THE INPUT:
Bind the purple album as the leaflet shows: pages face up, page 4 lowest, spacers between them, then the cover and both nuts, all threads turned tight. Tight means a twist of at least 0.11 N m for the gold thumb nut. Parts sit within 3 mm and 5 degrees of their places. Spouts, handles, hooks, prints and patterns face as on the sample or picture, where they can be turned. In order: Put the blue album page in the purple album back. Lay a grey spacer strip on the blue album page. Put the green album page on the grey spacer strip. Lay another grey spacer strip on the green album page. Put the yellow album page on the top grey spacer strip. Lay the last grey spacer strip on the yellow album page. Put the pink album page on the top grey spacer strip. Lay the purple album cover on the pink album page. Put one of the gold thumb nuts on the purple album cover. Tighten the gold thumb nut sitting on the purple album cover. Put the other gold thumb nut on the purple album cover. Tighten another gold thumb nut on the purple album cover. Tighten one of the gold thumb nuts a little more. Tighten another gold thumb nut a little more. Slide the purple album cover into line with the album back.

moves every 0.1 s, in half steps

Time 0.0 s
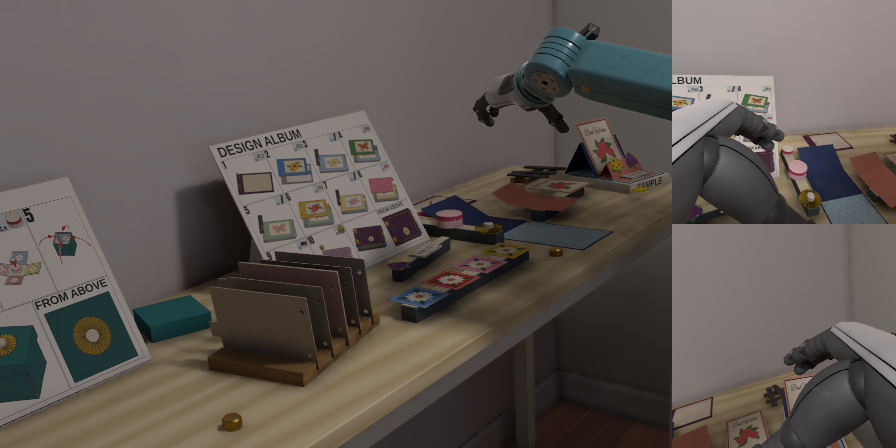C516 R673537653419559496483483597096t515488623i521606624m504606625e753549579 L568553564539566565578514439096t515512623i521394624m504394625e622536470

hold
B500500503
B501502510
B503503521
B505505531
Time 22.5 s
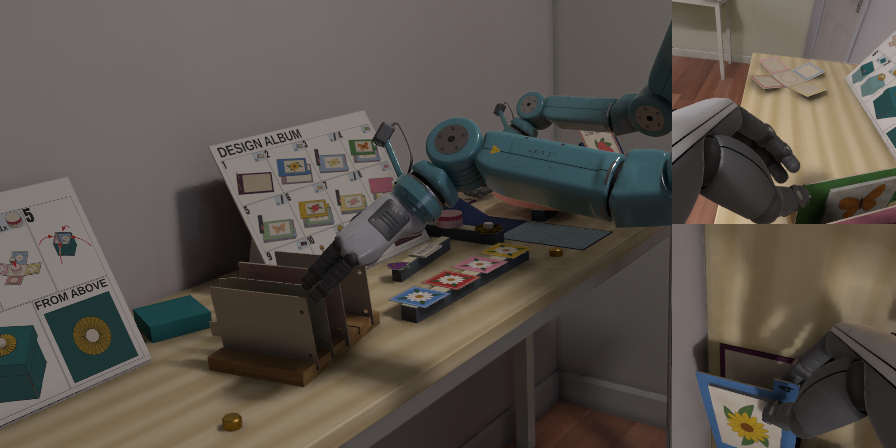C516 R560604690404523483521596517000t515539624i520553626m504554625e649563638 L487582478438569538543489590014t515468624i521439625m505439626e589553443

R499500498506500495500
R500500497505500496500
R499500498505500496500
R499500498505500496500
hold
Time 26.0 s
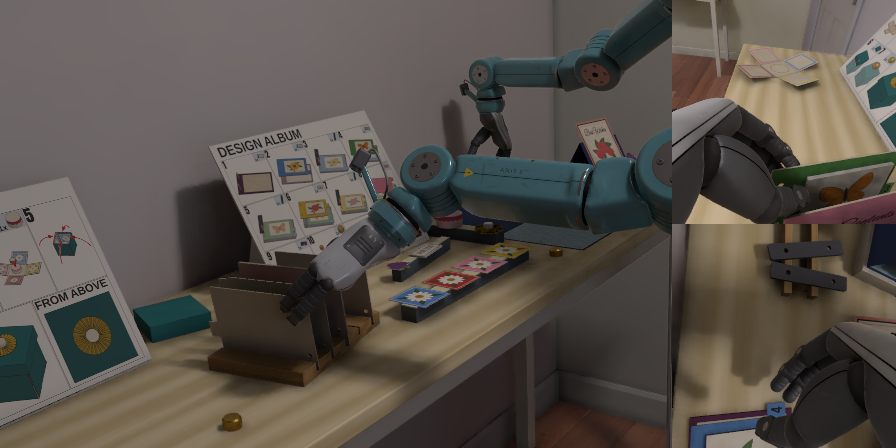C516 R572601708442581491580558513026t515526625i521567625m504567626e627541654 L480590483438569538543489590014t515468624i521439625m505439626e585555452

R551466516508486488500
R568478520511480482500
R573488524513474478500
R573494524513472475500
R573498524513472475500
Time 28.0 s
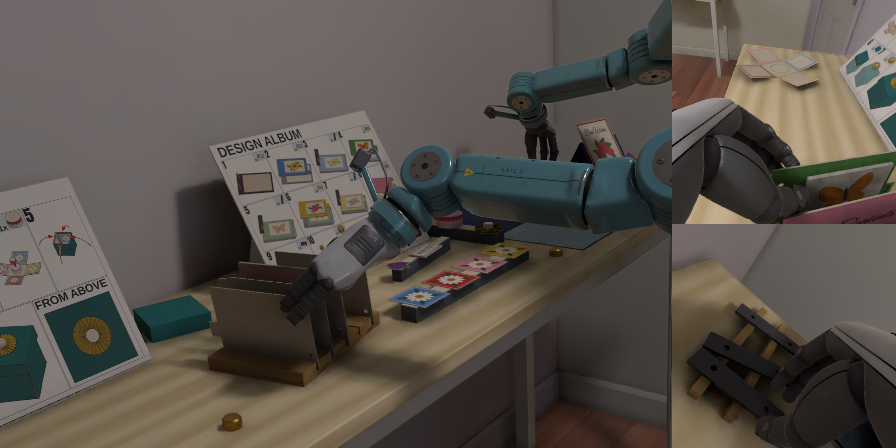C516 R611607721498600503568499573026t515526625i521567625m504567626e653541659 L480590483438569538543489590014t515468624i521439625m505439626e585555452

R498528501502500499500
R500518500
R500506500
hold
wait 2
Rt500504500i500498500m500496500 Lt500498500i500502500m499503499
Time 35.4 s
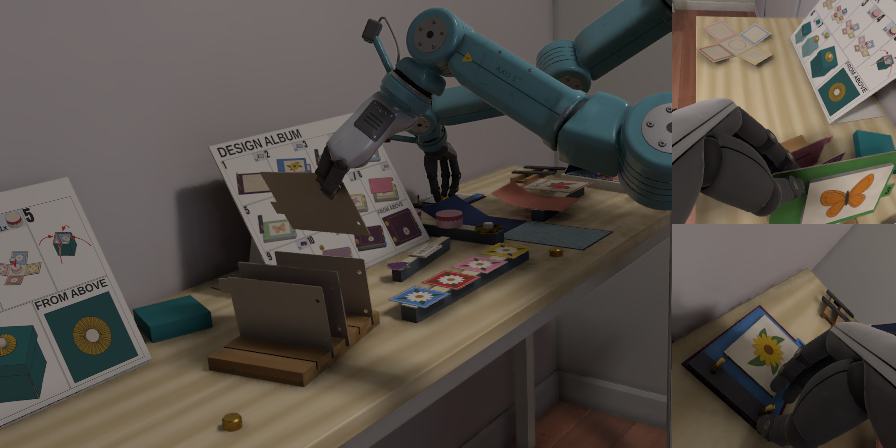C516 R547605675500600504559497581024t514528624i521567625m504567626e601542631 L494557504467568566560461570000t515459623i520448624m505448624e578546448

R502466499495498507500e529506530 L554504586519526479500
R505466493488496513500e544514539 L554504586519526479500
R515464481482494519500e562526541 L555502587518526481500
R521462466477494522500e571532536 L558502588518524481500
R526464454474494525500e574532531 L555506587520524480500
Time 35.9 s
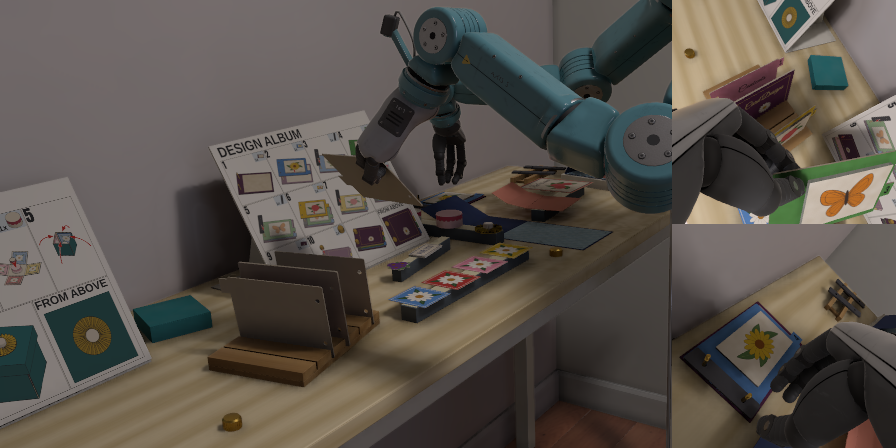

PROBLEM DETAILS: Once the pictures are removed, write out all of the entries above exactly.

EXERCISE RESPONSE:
Bind the purple album as the leaflet shows: pages face up, page 4 lowest, spacers between them, then the cover and both nuts, all threads turned tight. Tight means a twist of at least 0.11 N m for the gold thumb nut. Parts sit within 3 mm and 5 degrees of their places. Spouts, handles, hooks, prints and patterns face as on the sample or picture, where they can be turned. In order: Put the blue album page in the purple album back. Lay a grey spacer strip on the blue album page. Put the green album page on the grey spacer strip. Lay another grey spacer strip on the green album page. Put the yellow album page on the top grey spacer strip. Lay the last grey spacer strip on the yellow album page. Put the pink album page on the top grey spacer strip. Lay the purple album cover on the pink album page. Put one of the gold thumb nuts on the purple album cover. Tighten the gold thumb nut sitting on the purple album cover. Put the other gold thumb nut on the purple album cover. Tighten another gold thumb nut on the purple album cover. Tighten one of the gold thumb nuts a little more. Tighten another gold thumb nut a little more. Slide the purple album cover into line with the album back.

moves every 0.1 s, in half steps

Time 0.0 s
C516 R673537653419559496483483597096t515488623i521606624m504606625e753549579 L568553564539566565578514439096t515512623i521394624m504394625e622536470

hold
B500500503
B501502510
B503503521
B505505531
Time 22.5 s
C516 R560604690404523483521596517000t515539624i520553626m504554625e649563638 L487582478438569538543489590014t515468624i521439625m505439626e589553443

R499500498506500495500
R500500497505500496500
R499500498505500496500
R499500498505500496500
hold
Time 26.0 s
C516 R572601708442581491580558513026t515526625i521567625m504567626e627541654 L480590483438569538543489590014t515468624i521439625m505439626e585555452

R551466516508486488500
R568478520511480482500
R573488524513474478500
R573494524513472475500
R573498524513472475500
Time 28.0 s
C516 R611607721498600503568499573026t515526625i521567625m504567626e653541659 L480590483438569538543489590014t515468624i521439625m505439626e585555452

R498528501502500499500
R500518500
R500506500
hold
wait 2
Rt500504500i500498500m500496500 Lt500498500i500502500m499503499
Time 35.4 s
C516 R547605675500600504559497581024t514528624i521567625m504567626e601542631 L494557504467568566560461570000t515459623i520448624m505448624e578546448

R502466499495498507500e529506530 L554504586519526479500
R505466493488496513500e544514539 L554504586519526479500
R515464481482494519500e562526541 L555502587518526481500
R521462466477494522500e571532536 L558502588518524481500
R526464454474494525500e574532531 L555506587520524480500
Time 35.9 s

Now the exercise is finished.